SCOTUS to Consider Racial Bias in Selecting Jurors
Nearly everyone in the public housing apartments near the scene of the killing of a 79-year-old woman in Rome, Georgia, was black, as was defendant Timothy Tyrone Foster. Consequently, much of the debate Monday centered on procedural issues, namely “whether the Georgia Supreme Court’s decision to reject Foster’s discrimination claim was a decision on the merits of that claim, or whether it was a discretionary decision not to hear it”, BuzzFeed reports. So was the victim. “Foster’s new evidence”, they write in their brief, “is perfectly consistent with conscientious, non-discriminatory prosecutors preparing to rebut a defense challenge to the array of the jury and a pretrial Batson challenge to any black prospective juror that may be peremptorily struck”. In the list of possible jurors, titled “definite no’s” the top five people are black. A ruling in favor of Foster could give him a new trial, and defense lawyers would argue he should not be sentenced to death.
The only issue before the justices on Monday deals with the way this particular jury was put together. The reality is that, most often, complaints about the use of race in composing a jury are made by defense lawyers against prosecutors in cases in which the accused is a minority.
“They insisted that the Church of Christ took a strong position against the death penalty and that any member of the Church of Christ would vote against the death penalty”, Bright says.

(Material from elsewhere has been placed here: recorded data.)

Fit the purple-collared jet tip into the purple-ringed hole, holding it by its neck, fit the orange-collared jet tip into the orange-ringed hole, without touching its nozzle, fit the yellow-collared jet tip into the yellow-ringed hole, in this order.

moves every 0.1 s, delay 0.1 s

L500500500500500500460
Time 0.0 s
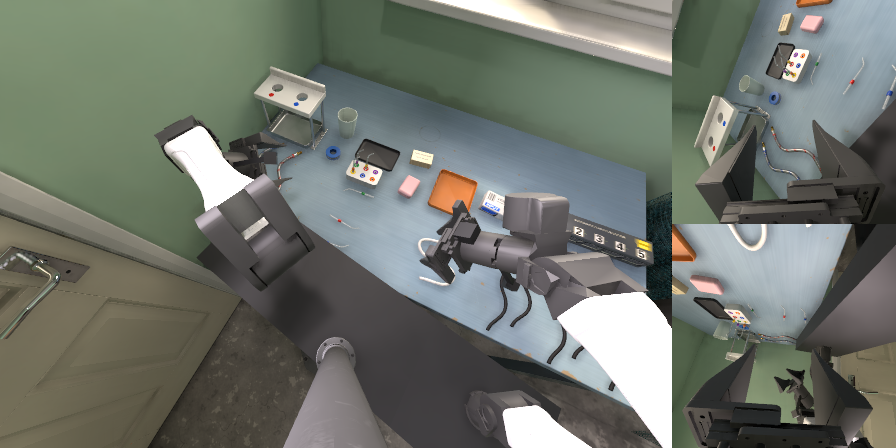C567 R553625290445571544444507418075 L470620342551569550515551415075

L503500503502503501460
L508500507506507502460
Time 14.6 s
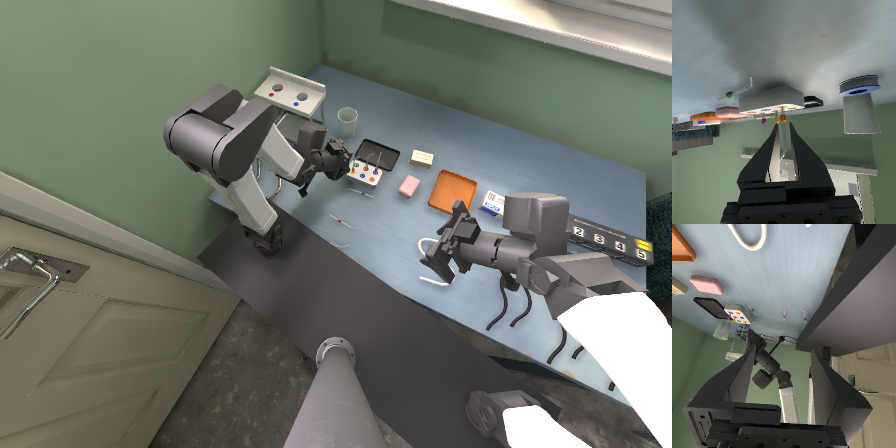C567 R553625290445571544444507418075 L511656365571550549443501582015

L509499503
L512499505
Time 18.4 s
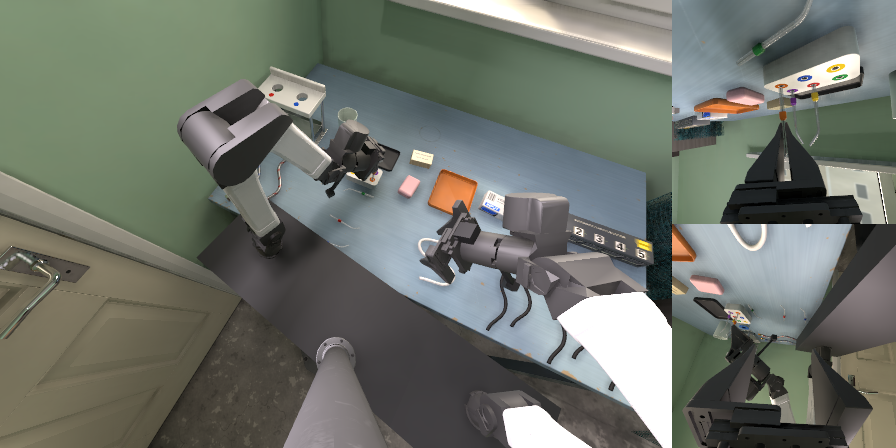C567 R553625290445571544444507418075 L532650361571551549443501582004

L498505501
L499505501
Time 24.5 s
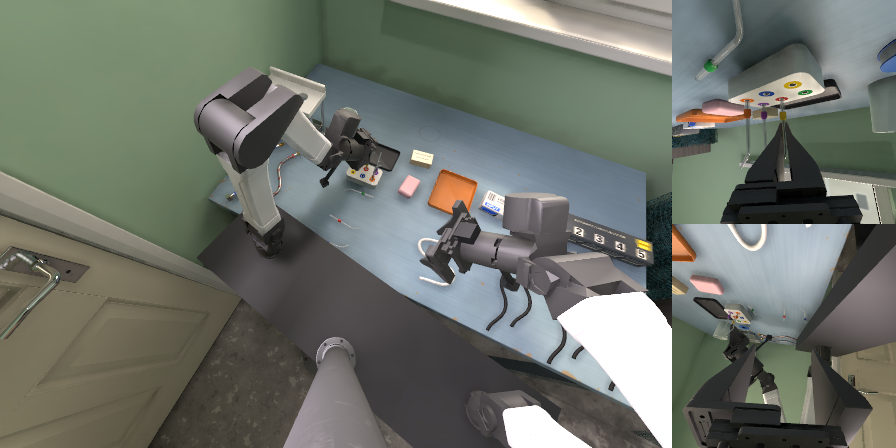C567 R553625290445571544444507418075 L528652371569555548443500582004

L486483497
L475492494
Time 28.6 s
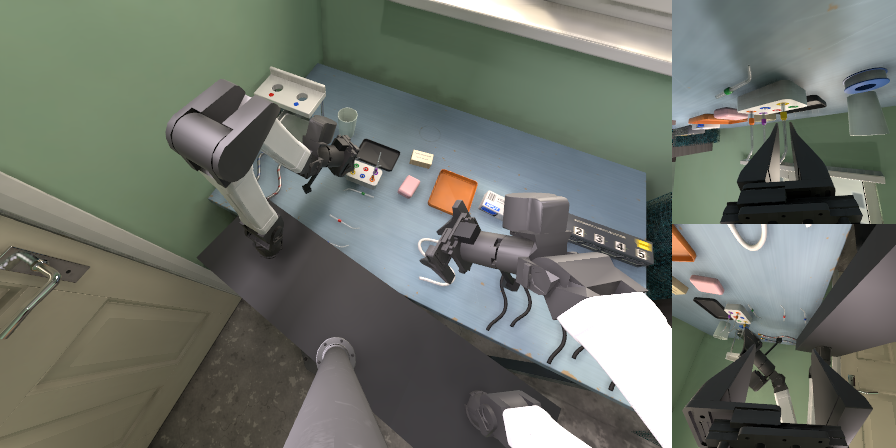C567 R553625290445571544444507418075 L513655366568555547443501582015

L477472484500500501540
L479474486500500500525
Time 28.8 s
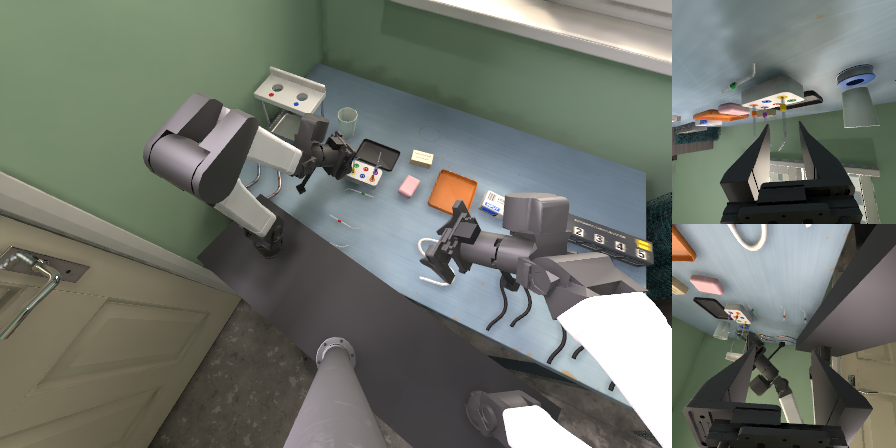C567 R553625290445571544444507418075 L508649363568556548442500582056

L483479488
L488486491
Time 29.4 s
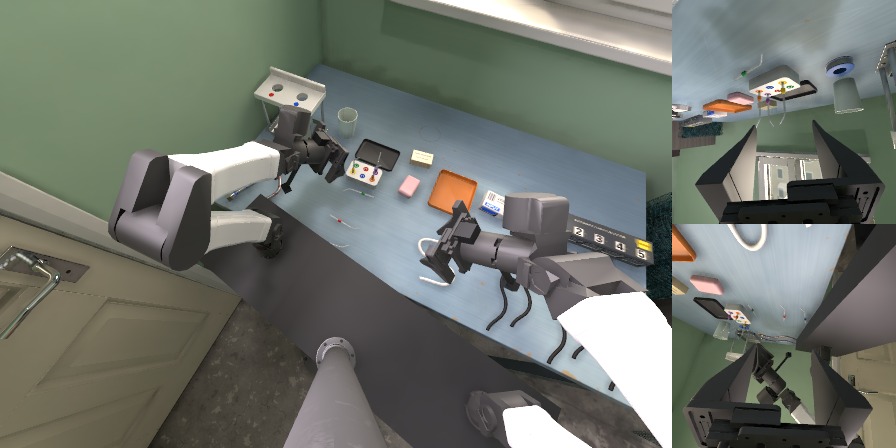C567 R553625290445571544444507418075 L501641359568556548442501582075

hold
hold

White had the misfortune to use her bathroom in the middle of the night. Only when she returned to her bedroom and turned on the lamp beside her bed did she notice Foster in her living room, according to Foster’s confession to police.
“All the evidence suggests a kind of singling out”, Kagan said.

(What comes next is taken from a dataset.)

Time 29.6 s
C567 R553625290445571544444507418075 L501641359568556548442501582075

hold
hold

A psychiatrist also testified at trial that Foster was “in the borderline range for intellectual disability”, his IQ scores ranging from just 58 to 80 throughout his life.
A Georgia death-row inmate convicted of murder when he was a teenager is about to get a potentially life-saving chance to challenge how his jury was formed. But Supreme Court cases decided after Batson already have significantly watered down its meaning.
What makes Foster extraordinary, however, is that the prosecutor does not simply appear to have struck multiple jurors because of their race, the prosecution team also produced a significant written record outlining their strategy to keep African Americans off the jury.
The name of each black prospective juror was highlighted in green, circled and labeled with a “B”.
Georgia’s deputy attorney general, Beth A. Burton, will be defending how the trial prosecutors weeded out unwanted jurors.
A group of former prosecutors, including former Los Angels County District Attorney Gil Garcetti and author Scott Turow, argue in a friend of the court brief that “if this Court does not find purposeful discrimination on the facts of this case, then it will render Batson meaningless”.
Eddie Hood was “B#1” in the prosecutors’ notes.
He said Lanier had no reason to fear he’d go soft on Foster.
Foster could win a new trial if the Supreme Court rules his way.
All of this flowed out of the Court’s Friday letter, wondering which state court decision Foster’s lawyer should have appealed, and what the difference between the two, if there were any, meant to the Court’s review.
One of the black women on the list was considered acceptable by prosecutors for a time, but then she, too, was struck, for reasons that several Justices reacted to skeptically. In 2010, the Equal Justice Initiative found that in a few Alabama counties, more than 75 percent of black jury pool members in death penalty cases had been struck by prosecutors.
Eventually, the jury pool in Foster’s case was narrowed to include four African-American.
The persistent question in such cases is whether African Americans are being systematically excluded from jury service because of their race, or whether other legitimate factors are leading to their consistent exclusion. Those are called peremptory strikes, and they have been the focus of the complaints about discrimination. Under the Batson rules, if the defense could show a racial pattern in prosecution peremptory strikes, the prosecutor would have to justify each one by demonstrating a nonracial reason for eliminating the juror. “Moreover, my own experience suggests that discrimination in jury selection is indeed a national problem, despite over a century of attempted legislative and judicial remedies”.